There are some minor electrical issues, wiring issues and rattles and clunks, but overall I am really happy with the truck.  Hopefully once I can get it to idle I can start to tackle a few of the other issues and get it up and running.

 

 

Steering side to side looseness is an adding up of all the ball joint looseness, idler arm and gear box wear times the steering box ratio (about 20 to 1) So if all the wear added to 1/8", the steering wheel would move 20X that or 2 1/2". It adds up fast. Inspect and replace any worn steering ball joints. The idler arm is another place to look.
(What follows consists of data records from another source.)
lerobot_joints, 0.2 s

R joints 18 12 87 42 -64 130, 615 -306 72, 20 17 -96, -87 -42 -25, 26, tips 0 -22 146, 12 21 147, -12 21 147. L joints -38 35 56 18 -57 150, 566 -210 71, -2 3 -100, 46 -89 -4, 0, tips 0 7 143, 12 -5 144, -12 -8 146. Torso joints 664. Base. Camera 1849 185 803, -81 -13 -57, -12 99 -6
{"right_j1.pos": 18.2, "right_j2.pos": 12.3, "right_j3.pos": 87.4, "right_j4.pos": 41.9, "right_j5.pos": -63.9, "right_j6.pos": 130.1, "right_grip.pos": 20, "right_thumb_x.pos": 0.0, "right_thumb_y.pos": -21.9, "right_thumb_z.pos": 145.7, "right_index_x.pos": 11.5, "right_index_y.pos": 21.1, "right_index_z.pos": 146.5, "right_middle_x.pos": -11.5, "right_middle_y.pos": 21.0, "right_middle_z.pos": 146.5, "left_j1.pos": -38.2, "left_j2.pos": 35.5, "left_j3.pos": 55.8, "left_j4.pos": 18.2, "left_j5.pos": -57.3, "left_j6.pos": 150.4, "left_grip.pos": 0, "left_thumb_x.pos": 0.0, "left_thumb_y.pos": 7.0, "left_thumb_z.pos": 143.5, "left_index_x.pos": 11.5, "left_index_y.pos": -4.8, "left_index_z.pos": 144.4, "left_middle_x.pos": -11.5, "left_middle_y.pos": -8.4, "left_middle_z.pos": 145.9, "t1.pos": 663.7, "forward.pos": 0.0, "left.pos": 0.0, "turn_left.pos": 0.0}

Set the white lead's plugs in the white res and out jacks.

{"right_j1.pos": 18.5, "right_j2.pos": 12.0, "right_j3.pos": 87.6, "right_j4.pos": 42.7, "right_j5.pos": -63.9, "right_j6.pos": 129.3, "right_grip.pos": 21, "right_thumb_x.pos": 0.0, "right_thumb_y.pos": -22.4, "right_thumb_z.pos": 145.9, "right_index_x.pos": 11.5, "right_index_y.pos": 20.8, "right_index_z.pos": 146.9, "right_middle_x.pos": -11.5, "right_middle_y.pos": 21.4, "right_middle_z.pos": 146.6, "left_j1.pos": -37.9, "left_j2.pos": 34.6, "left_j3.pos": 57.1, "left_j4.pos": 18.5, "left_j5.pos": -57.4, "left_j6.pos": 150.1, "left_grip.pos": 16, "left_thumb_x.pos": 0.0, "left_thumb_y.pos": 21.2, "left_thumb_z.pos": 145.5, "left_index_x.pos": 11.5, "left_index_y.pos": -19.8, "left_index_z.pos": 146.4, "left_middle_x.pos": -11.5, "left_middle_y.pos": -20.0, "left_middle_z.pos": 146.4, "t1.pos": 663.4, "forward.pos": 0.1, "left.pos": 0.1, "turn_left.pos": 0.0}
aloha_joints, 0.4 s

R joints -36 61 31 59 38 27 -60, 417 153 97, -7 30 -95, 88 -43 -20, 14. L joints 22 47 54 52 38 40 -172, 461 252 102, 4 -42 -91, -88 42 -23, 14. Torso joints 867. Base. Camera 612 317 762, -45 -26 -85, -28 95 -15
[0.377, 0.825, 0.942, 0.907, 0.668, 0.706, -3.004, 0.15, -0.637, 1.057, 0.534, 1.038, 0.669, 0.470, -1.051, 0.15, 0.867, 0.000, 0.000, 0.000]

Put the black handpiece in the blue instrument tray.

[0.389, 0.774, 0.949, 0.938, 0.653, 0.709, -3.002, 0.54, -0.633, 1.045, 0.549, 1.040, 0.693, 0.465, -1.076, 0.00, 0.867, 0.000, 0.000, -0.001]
The steering box has an adjustment bolt but if the wear is in the straight ahead position, and you tighten it up it might easily be way to tight at the far left and right and jam when turning.

 

Valve cover gaskets are affordable and easy enough to change.

 

Check hoses individually and replace cracked ones. Often removal add problems and it runs just fine when everything is working.

 

Dim headlights and fast idle.  These could easily be related.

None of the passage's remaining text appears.